EDIT: Kathiri give the opinion which says its not allowed, which has clearly been debunked by Shaykh Albani. The very least we can say is that there is difference of opinion.

 

 

 

For a good understanding of the Sunnah, it is important to reconcile sahih (authentic) hadiths that appear contradictory in that, at first glance, their textual meanings are at variance. It is necessary to combine some of them with others, and place each in its correct place, so that they harmonize and do not differ, so that they complement and do not contradict. We do not do so for weakly supported texts except as a voluntary service or act where there is no requirement or duty to do that.

For example, the hadith of Abu Hurayrah: “God’s Messenger condemned women visitors to the graves”. Ahmad ibn Hanbal and Ibn Majah narrated it, also al-Tirmidhi who called in hasan and sahih, and Ibn Hibban narrated it in his Sahih. Supporting that is what has come in other hadiths prohibiting women following funeral processions, from the import of which is derived the prohibition of women visiting the graves.

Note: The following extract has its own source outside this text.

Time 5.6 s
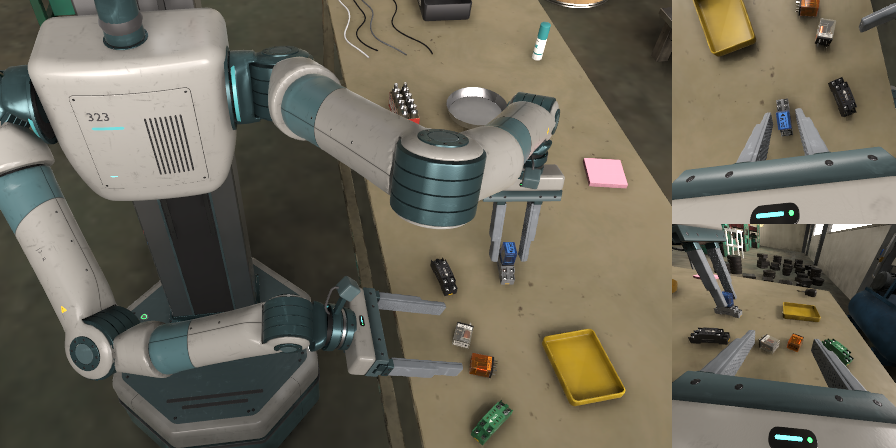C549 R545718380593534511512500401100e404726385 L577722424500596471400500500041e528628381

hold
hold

In opposition to these hadiths, there are others from which one understands the permissibility for women, as for men, of visiting graves. Among them is his (peace be upon him) saying: “I had forbidden you to visit graves, but [now I say] visit them.” [Hakim]”Visit the graves, for indeed they remind of death.” [Muslim] Women are included in the general permission to visit graves, and in the need of everyone to be reminded of death. Also among these hadiths is what Muslim narrated (and al-Nasai and Ibn Hanbal) from Aishah. She asked: “How shall I address them? (she meant ‘when I visit the graves’). He said: ‘Say: Peace be upon the people of the homes of the believers and the Muslims; and God have mercy on the early-comers among us and the late-comers. And indeed we, if God wills, are catching up with you.'” Another example is what the two Shaikhs (Bukhari and Muslim) have narrated from Anas, that “the Prophet passed by a woman weeping at a grave. So he said: ‘Fear God and be patient.’…” Now, he forbade her anxiety, but he did not forbid her visiting the grave. Another example is narrated by al-Hakim from Fatimah, the daughter of God’s Messenger, that she used to visit the grave of her uncle, Hamzah, every Friday, and she prayed and wept near it.

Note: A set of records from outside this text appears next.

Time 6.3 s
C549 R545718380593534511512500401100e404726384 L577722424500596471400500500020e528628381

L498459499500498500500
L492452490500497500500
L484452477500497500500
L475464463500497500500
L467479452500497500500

Moreover, these hadiths demonstrating the permissibility of women visiting graves are more sahih and more common than the hadiths demonstrating the prohibition of it. So combining and reconciling them is possible, in this way: one can interpret the ‘condemnation’ mentioned in the hadith as warning against wailing, and the like which may apply to both men and women. If reconciling two (or more) hadiths contradictory in outward sense is not possible, then one may resort to preference between them.